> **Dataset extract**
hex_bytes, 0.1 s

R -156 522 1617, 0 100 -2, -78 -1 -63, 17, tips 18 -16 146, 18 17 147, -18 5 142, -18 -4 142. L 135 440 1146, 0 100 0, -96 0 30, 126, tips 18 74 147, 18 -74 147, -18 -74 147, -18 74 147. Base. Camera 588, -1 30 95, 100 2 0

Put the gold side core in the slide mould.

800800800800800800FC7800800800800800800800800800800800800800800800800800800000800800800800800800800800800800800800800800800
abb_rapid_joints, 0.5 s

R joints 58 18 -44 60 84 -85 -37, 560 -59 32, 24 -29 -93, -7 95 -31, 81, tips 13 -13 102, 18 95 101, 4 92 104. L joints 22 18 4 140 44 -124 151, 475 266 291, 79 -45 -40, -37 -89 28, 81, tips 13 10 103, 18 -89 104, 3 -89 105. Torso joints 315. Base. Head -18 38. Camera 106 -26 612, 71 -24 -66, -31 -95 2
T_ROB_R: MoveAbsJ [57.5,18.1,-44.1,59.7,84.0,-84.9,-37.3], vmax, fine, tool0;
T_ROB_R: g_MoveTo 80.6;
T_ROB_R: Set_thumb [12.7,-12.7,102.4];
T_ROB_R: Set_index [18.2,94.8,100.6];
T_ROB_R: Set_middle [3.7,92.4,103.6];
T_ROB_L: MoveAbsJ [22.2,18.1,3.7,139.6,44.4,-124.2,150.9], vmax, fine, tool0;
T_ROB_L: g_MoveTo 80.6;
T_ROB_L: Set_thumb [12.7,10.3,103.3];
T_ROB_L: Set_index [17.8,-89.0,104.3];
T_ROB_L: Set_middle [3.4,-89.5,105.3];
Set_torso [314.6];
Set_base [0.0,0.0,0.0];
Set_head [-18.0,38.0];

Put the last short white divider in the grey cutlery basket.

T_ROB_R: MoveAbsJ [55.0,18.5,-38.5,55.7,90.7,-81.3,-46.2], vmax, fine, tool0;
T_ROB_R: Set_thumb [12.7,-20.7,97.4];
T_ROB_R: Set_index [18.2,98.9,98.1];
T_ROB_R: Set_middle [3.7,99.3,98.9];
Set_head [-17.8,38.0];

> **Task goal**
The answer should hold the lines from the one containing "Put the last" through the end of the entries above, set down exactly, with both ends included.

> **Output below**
Put the last short white divider in the grey cutlery basket.

T_ROB_R: MoveAbsJ [55.0,18.5,-38.5,55.7,90.7,-81.3,-46.2], vmax, fine, tool0;
T_ROB_R: Set_thumb [12.7,-20.7,97.4];
T_ROB_R: Set_index [18.2,98.9,98.1];
T_ROB_R: Set_middle [3.7,99.3,98.9];
Set_head [-17.8,38.0];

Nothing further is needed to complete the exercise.